Mayor Robert Wagner and his police commissioner put Harlem under virtual martial law, outlawing demonstrations, rallies and marches. Civil rights misleaders tried to control the crowd by calling for “peaceful protest,” but were ignored. The phony “leftist” Communist Party USA (CPUSA) backed these reformist pleas for peace at any price. PLM was the only force to give political direction to the spontaneous rebellion.
Thousands of PLM posters declaring, “WANTED FOR MURDER, GILLIGAN THE COP!” were circulated throughout Harlem and beyond. Thousands of copies of CHALLENGE—first published a few weeks earlier—were distributed. Rebels marched in the streets with the paper’s front page as their flag.
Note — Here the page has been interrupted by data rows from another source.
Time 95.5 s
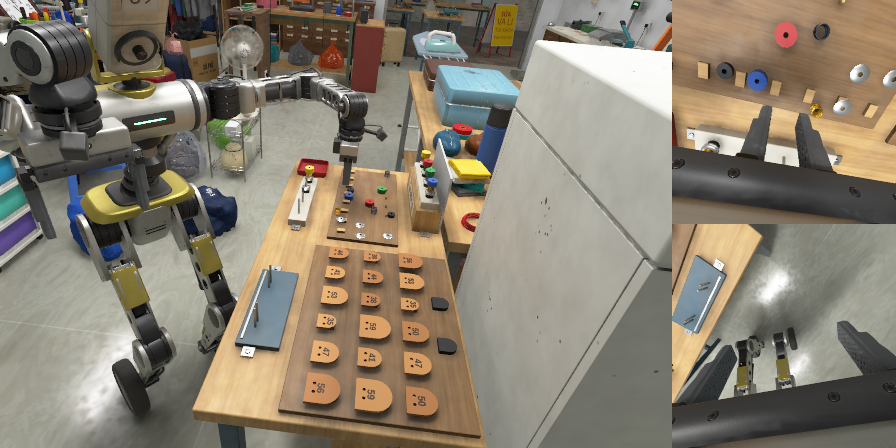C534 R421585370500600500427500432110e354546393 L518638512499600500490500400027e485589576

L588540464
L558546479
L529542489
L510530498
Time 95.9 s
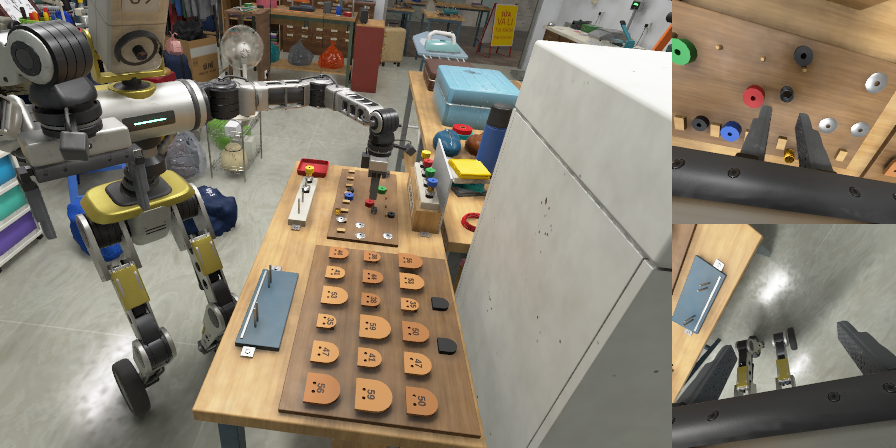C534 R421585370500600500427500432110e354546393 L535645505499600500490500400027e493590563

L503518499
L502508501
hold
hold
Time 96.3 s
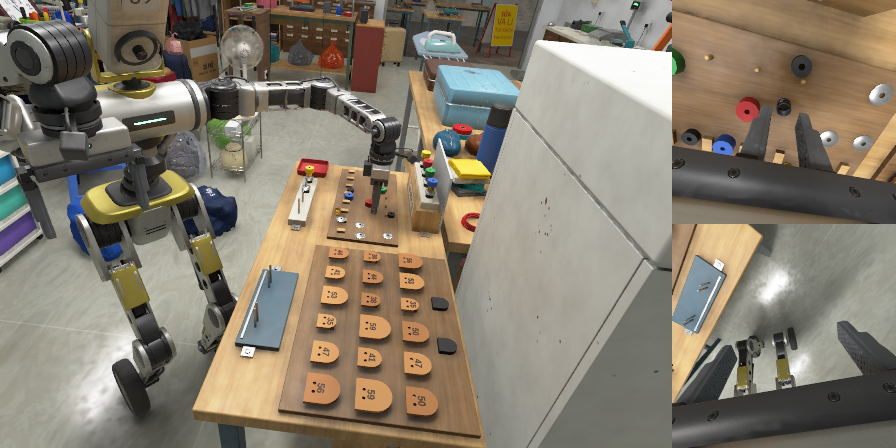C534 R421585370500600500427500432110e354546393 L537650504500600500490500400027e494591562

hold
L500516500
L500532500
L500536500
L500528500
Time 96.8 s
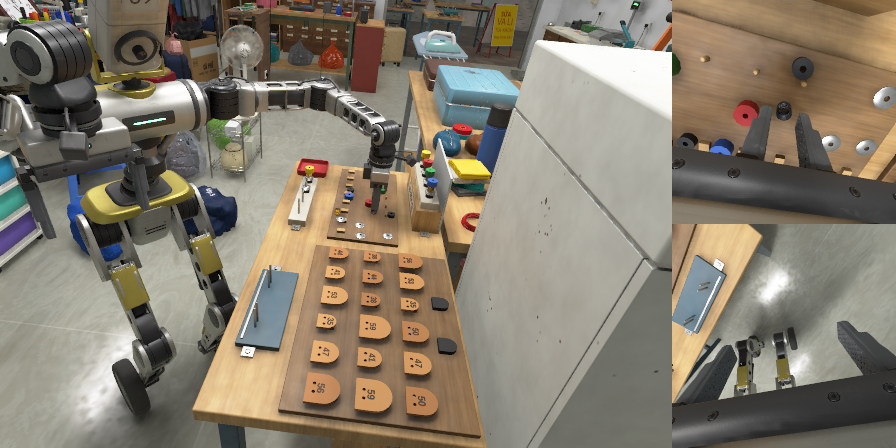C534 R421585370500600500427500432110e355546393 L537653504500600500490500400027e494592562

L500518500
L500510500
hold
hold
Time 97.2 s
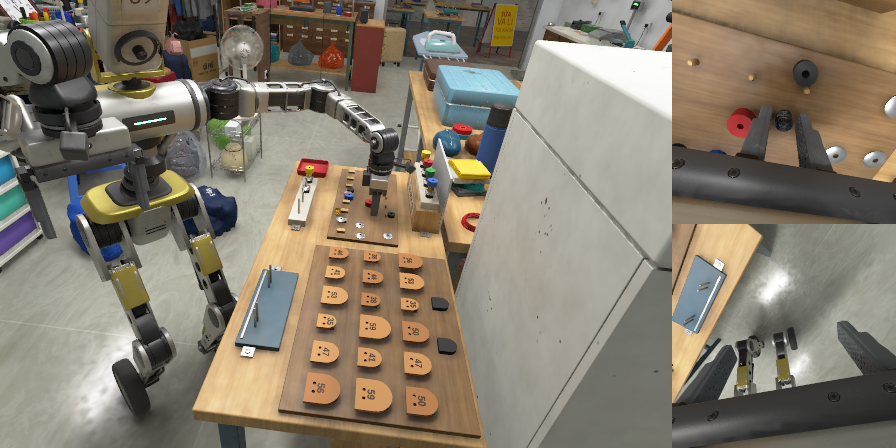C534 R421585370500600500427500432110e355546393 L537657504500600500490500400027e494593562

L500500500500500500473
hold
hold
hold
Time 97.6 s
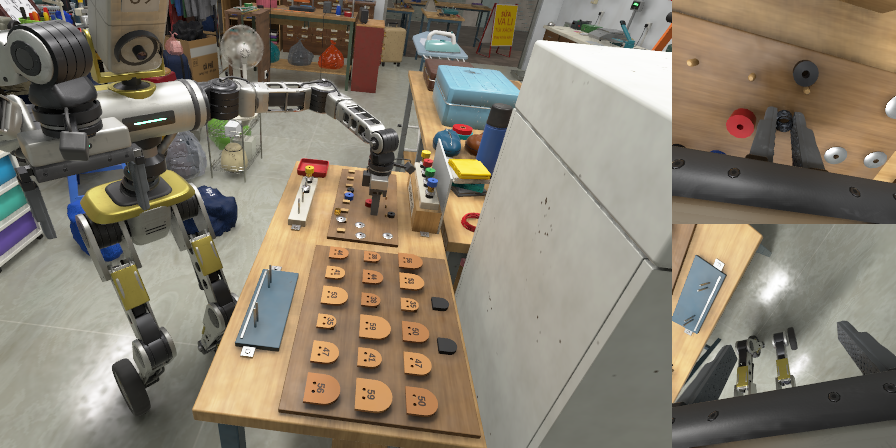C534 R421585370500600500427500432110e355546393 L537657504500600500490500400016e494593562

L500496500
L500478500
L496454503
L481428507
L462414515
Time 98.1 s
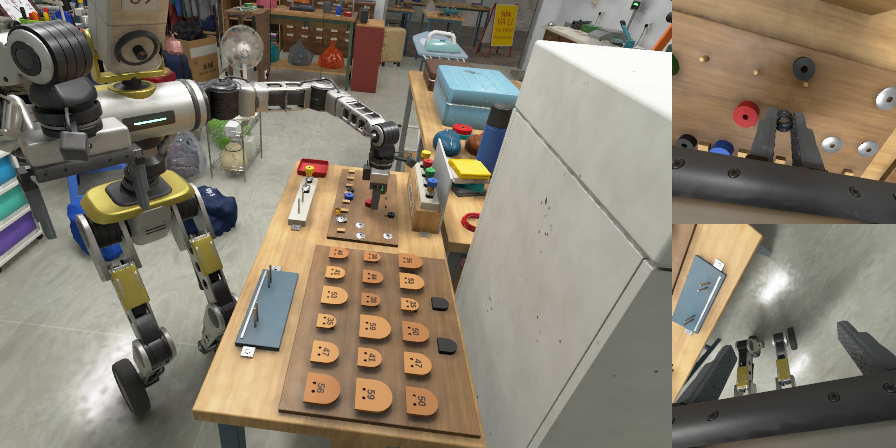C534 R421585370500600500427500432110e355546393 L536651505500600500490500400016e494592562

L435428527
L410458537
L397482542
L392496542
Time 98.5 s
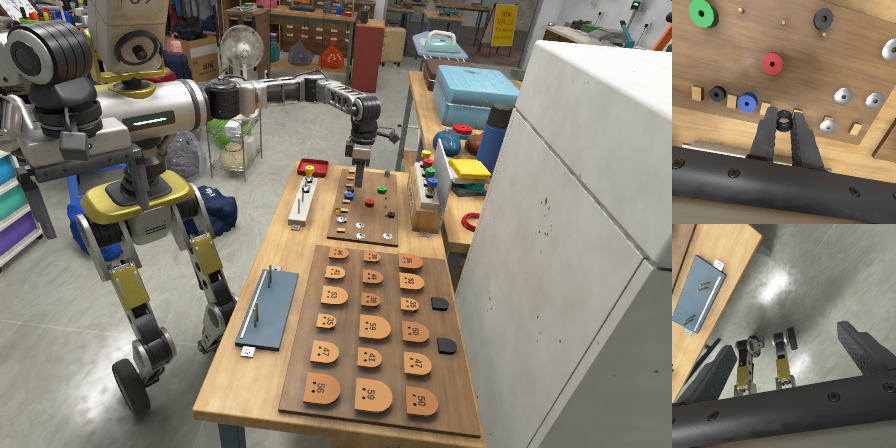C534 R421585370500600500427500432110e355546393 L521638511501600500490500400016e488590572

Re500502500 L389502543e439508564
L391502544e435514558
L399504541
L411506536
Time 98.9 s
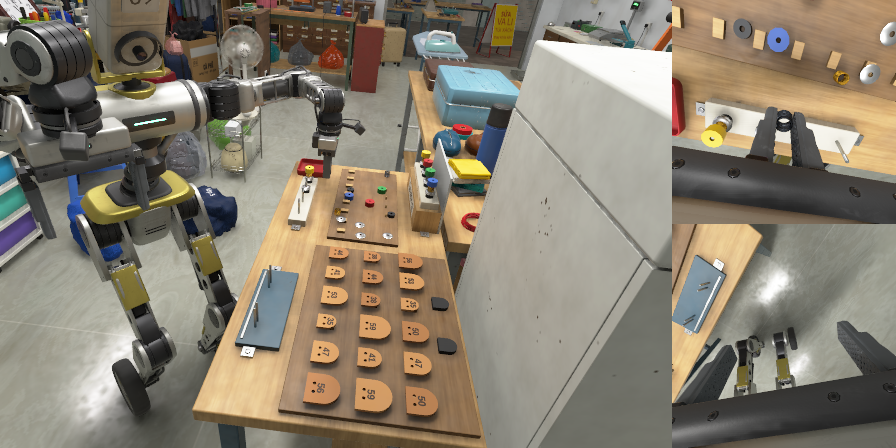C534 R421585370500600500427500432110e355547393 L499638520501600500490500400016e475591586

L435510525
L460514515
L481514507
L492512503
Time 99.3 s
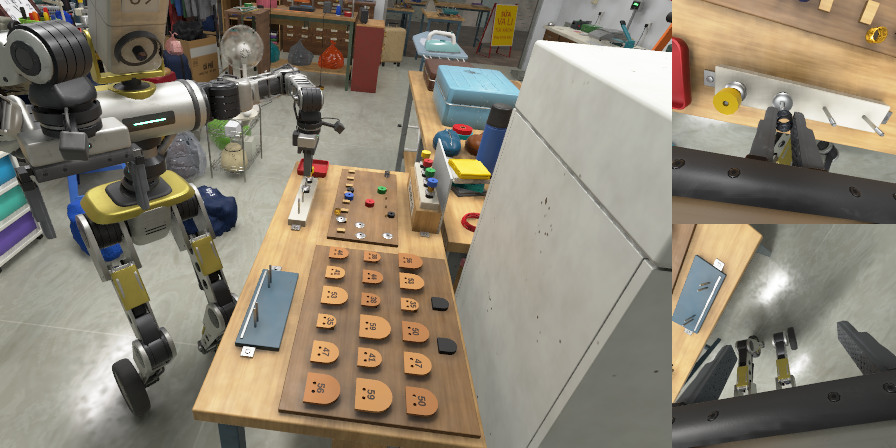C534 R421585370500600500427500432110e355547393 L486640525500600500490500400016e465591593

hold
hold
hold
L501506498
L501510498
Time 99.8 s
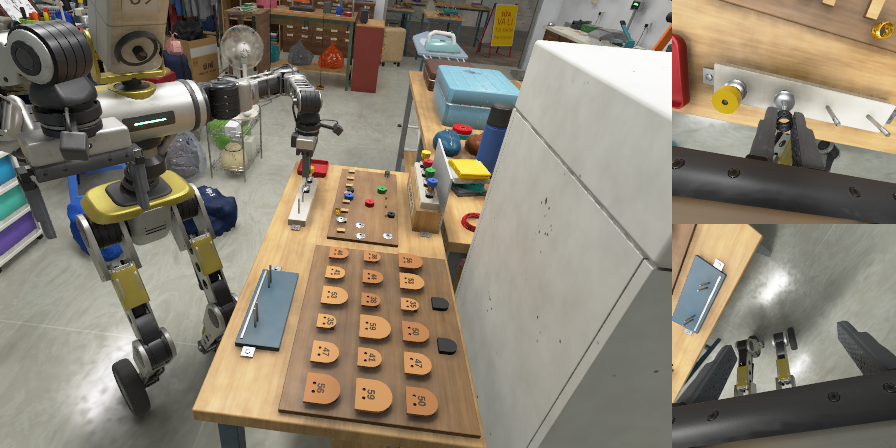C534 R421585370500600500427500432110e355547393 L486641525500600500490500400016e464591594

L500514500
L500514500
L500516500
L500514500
PLM pointed out that the rebellion was also directed against Harlem’s pervasive racist conditions: an unemployment rate three times as high as the city as a whole; half the city’s average family income; three times the ratio of substandard housing; nearly twice the infant mortality rate. Black women workers were and are the most exploited section of the working class. This fight against racism was yoked to the fight against sexism. Though anti-sexist class-consciousness was not at the forefront, the Rebellion was also a fight against these sexist living and working conditions in Harlem.
Bosses Attack PL
The bosses’ media viciously attacked PL for “inciting riots.” The CPUSA called us “adventurist.” Our leaders’ lives were threatened, and they were tailed by the cops’ Red Squad 24 hours a day. Several were arrested for defying the rulers’ bans on demonstrations and for “inciting to riot,” which carried a potential sentence of 20 years in jail.
Specifically, PLM was enjoined from organizing marches between 110th Street and 155th Street for the whole width of Manhattan. We defied the ban and led a demonstration in the heart of Harlem. The Harlem PLM chapter leader was convicted and jailed for “inciting a riot,” as were the printers who made the Gilligan poster. Dozens of PL’ers and friends were subpoenaed before a grand jury and threatened with contempt citations, and several were convicted and served prison time. An international defense campaign was launched; leftist philosophers Bertrand Russell and Jean-Paul Sartre, among others, spoke out on our members’ behalf.
Although the rebellion soon subsided, our Party’s reputation stayed strong in Black communities throughout the U.S. In San Francisco, where we had been virtually unknown, nearly 500 militant Black workers and youth turned out to hear a PLM leader give an eyewitness report of the Harlem struggle. Following Harlem, more than 100 cities nationwide, not content with “cooling it,” felt the torch of rebellion.
Our role in the Harlem Rebellion is a testament to PL’s lifelong committment to fighting racism. This is part and parcel of defeating capitalism. We envision a world where the very concept of race will be abolished. We will build a communist society where all workers have the same opportunity to use all their potential to advance humanity and the planet. Join us in building the next generation of international leaders against racism.